Though DMT provides ayahuasca with its spiritual functionality, it also grants it illegal status. The United States considers DMT a Schedule I drug, banned for all purposes due to its high potential for abuse and lack of a currently accepted medical use. With the hope of prohibiting the use of ayahuasca, the government constructed a case against it, claiming that ayahuasca had dangerous health effects on users, that it could be diverted to non-religious purposes, and that importing the tea violated international treaties. The UDV, a recognized church, countered that the government was restricting the free practice of its religion in violation of the Religious Freedom Restoration Act of 1993.

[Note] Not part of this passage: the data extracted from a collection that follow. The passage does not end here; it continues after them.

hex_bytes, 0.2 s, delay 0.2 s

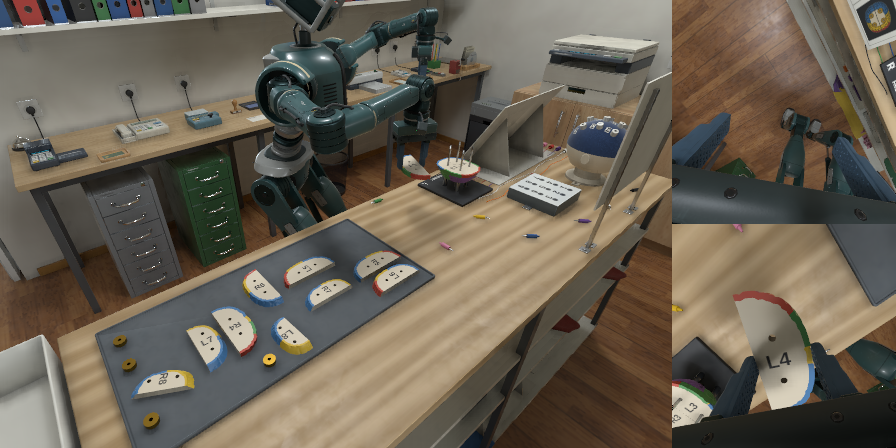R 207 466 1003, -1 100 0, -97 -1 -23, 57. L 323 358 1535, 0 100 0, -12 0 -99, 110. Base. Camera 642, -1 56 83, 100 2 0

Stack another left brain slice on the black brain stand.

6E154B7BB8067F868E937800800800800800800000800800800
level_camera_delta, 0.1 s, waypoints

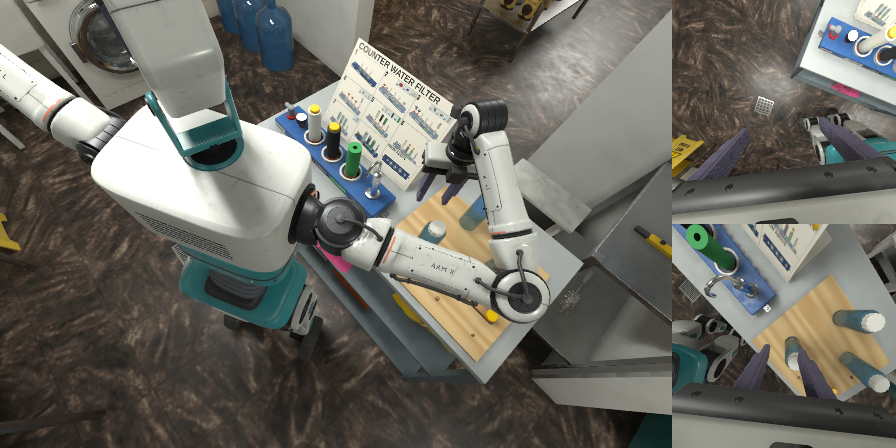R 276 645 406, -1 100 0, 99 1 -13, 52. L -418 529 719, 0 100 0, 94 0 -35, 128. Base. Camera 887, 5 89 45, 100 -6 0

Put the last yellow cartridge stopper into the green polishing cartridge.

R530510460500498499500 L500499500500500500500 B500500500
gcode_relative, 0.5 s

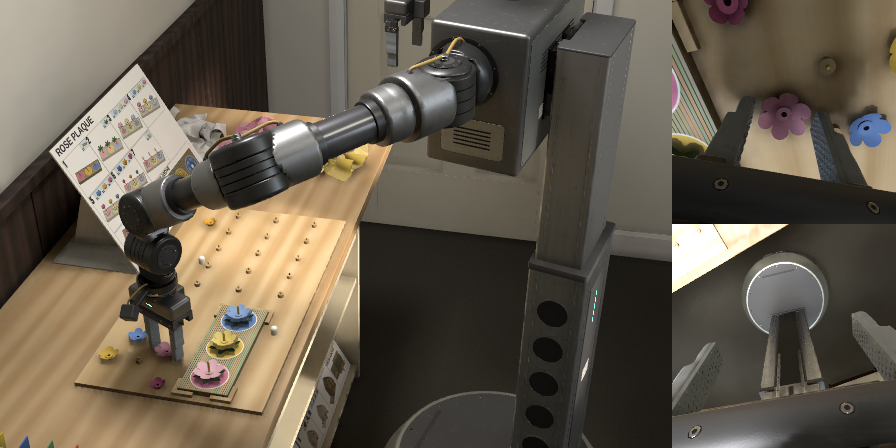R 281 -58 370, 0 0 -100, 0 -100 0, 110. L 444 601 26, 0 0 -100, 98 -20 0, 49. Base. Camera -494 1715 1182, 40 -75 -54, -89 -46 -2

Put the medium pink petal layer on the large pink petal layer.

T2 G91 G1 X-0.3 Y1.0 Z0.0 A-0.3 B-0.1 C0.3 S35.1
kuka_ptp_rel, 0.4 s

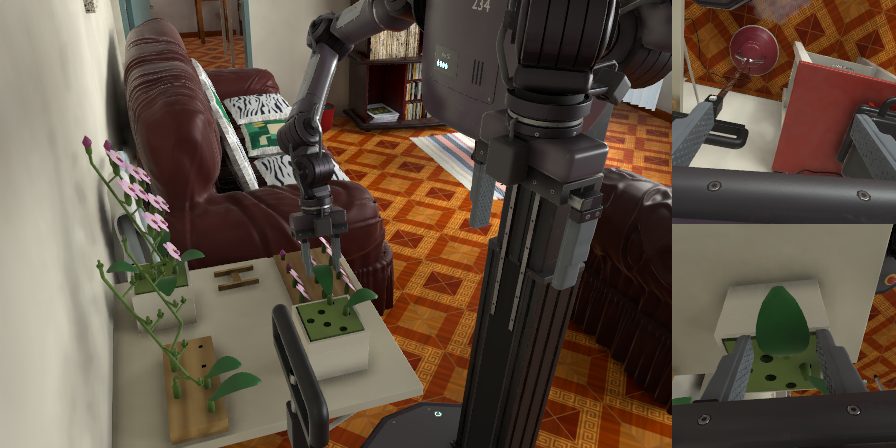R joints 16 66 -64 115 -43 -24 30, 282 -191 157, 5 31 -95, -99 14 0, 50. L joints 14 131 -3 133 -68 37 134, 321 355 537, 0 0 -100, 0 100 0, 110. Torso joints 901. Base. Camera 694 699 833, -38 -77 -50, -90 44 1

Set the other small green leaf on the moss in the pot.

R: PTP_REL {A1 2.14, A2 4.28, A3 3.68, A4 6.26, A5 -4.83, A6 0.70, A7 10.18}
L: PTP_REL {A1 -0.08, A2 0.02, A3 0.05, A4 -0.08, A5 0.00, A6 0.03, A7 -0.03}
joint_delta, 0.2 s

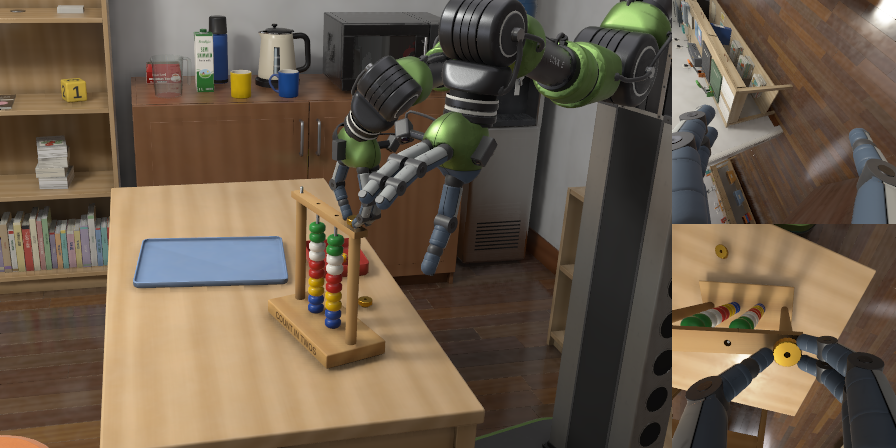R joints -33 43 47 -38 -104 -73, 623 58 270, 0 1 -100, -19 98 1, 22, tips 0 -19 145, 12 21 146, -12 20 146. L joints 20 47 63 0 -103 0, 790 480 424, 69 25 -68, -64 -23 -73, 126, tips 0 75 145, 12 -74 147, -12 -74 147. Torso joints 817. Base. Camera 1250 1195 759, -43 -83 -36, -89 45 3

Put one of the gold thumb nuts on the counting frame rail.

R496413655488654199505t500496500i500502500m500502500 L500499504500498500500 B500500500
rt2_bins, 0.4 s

Contrary to the government's claims, members of ayahusca-based sects have long attributed positive effects on their well being to the drug. Recent studies on ayahuasca seem to support the notion that the entheogen may in fact have beneficial health effects. Charles Grob, a psychiatrist at the UCLA School of Medicine, studied members of UDV and found that its adherents were healthier, both psychologically and physically, than controls. He discovered that members of UDV actually had greater numbers of serotonin receptors. Because of this, Grob argues that ayahuasca may be a better way to treat depression than selective serotonin reuptake inhibitors (SSRIs), which can actually cause neurons to lose their serotonin receptors in order to compensate for the artificially high levels of serotonin. Indeed, UDV adherents who previously suffered from addiction, depression, or anxiety overcame their disorders and none had experienced remission. (Atheists looking for some relief from such afflictions can turn to tourist agencies that lead shamanistic ayahuasca "cleansing" rituals in the Amazonian jungle, like the one Salak attended.)
When combined with certain medications or foods, ayahuasca can have dangerous side effects, such as vomiting, hypertension, or even cardiac irregularities. However, UDV members tend to fast before religious ceremonies in order to reduce the possibility of negative reactions. Grob's results suggest that the government was wrong. The health hazards claim fell through, along with the other two, and the district court ruled in the UDV's favor. An appeal to the federal circuit court upheld the decision.
High tea was not yet over, however. The government appealed yet again, this time to the Supreme Court. Realizing the lack of evidence supporting its previous claims, the government experimented with a new approach. This time, the U.S. merely asserted that DMT was an illegal drug and that the UDV therefore cannot use it, despite its central position in the religion. This stance threatened the very essence of the 1993 Religious Freedom Restoration Act, which was meant to safeguard the practices of recognized religious institutions during conflicts with the government. Indeed, if the United States won, the ruling would have established a precedent of government interests overriding conflicting religious traditions.
In late February of 2006, the Supreme Court of the United States ruled that the New Mexico branch of União do Vegetal could use ayahuasca tea in its religious ceremonies. The unanimous ruling stated that the federal government had no compelling interest in barring UDV from sacramental use of the tea. Ayahuasca joins peyote (used by the Native American Church) in the ranks of drugs permitted for religious use in the United States. Tea has prevailed as a symbol of liberty.